7 Zaraz rozpęta się piekło

6.1K 186 26
                                    

Szybko zeszłam na dół i zobaczyłam w stojącego w progu bruneta. Jego czarna koszula miała rozpięte dwa guziki od góry, a jeansy tego samego koloru wyglądały na nim doskonale. Włosy miał roztrzepane, a uśmiech był ukazany od ucha do ucha gdy tylko mnie zobaczył.

- O Vici. Nie mówiłaś, że będziemy mieli gościa - matka spojrzała w moją stronę, a John uważnie spoglądał to na mnie to na chłopaka. Świetnie! Mam przejebane.

- Ja...

- Nie zapraszała mnie - ponownie spojrzał na moją matkę, a kobieta miała uśmiech od ucha do ucha - Luke - podał dłoń Gwen, a ta wręcz natychmiast oddała uścisk.

- Gwen. Mama Victori - w dalszym ciągu ściskała jego dłoń, nie chcąc jej puścić. Wbiłam wzrok w matkę, która robiła do niego maślane oczy.

Mamo co ty do cholery wyprawiasz?

Luke'owi wreszcie udało się oswobodzić z rąk Wilson i spojrzał w moją stronę. Johna już dawno nie było.

- Zostawiłaś u mnie w domu - chłopak wyciągnął w moją stronę kosmetyczkę. Już wyciągałam rękę by zabrać ją z jego rąk, ale moja matka mnie wyprzedziła i powoli wysunęła kosmetyczkę z jego rąk.

- Jesteś przekochany - opadła mi szczęka na widok tak oczywistego flirtu. Nie mogę uwierzyć, że moja własna matka tak się przy mnie zachowuje. Nie zamierzałam tego dalej słuchać.

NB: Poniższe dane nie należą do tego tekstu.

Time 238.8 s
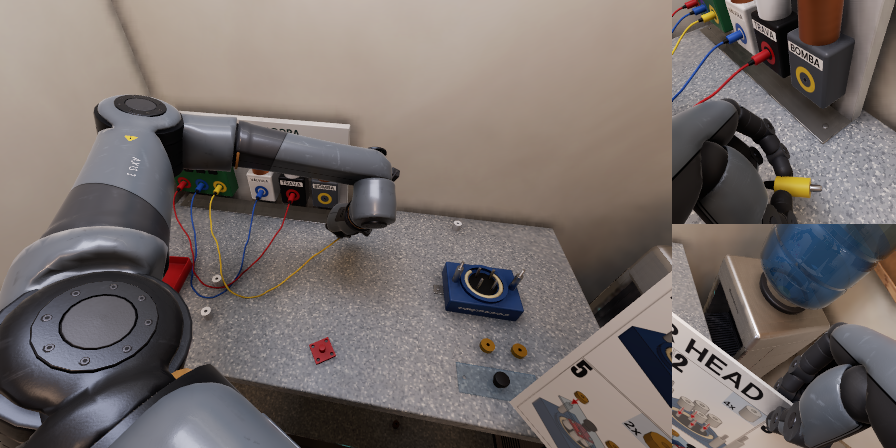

- Dzięki. Do zobaczenia - zaczęłam zamykać drzwi.

- Gotuje Pani coś? - zapytał Sinner, zatrzymując się.

Moja matka zaśmiała się

- Po prostu zamówiłam chińszczyznę. Chciałbyś zostać na kolację? Mamy mnóstwo jedzenia.

- Myślałam, że miałaś iść do Megan - przypomniałam swojej matce.

- To może poczekać. Miałyśmy porozmawiać o twojej pracy za granicą. Pamiętasz?

Nic nigdy nie mogło poczekać, kiedy zostawiłaś mnie tu, żeby mnie torturowano.

Spojrzałam na Luke'a niemo błagając go, żeby odmówił.

- Dziękuję. Z ogromną chęcią zjem z wami kolację - Luke wszedł do domu i rozejrzał się -Ma Pani bardzo ładny dom.

- Dziękuję. Harper, moja pasierbica, utrzymuje go w idealnej czystości - Matka odłożyła moją kosmetyczkę na stolik. I oczywiście, że nie wspomniała o tym, że to ja sprzątałam dom ponieważ John zawsze mówił, że to jego córka trzymałą tu czystość - Chodź, zaprowadzę cię do kuchni.

Luke objął mnie, ignorując Gwen, która wyciągnęła do niego rękę.

- Na pewno - Zmusiłam się do uśmiechu patrząc na bruneta.

Co tu się do cholery dzieje?

Moja matka szybko opuściła rękę, zbywając to śmiechem. Poprowadziła go do kuchni.

- John, Harper, wpadł do nas na kolację kolega Victorii. Luke.

Weszliśmy za mamą do kuchni, gdzie czekały na nas porozkładane po całym stole pudełka z chińszczyzną. John i jego córka już zaczynali jeść z wypełnionymi po brzegi talerzy.

John zacisną wargi wargi, mierząc Sinnera wzrokiem.

- Myślałem, że miałaś pojechać do swojej przyjaciółki?

- To może poczekać do jutra. Megan się nie obrazi - Gwen wyjęła jeszcze kilka talerzy i widelców z szafek, po czym postawiła je na stole. Następnie wyjęła kilka butelek wody z lodówki. Na koniec zajęła miejsce obok swojego męża - Luke, siadaj - poklepała krzesło stojące między nią i Harper.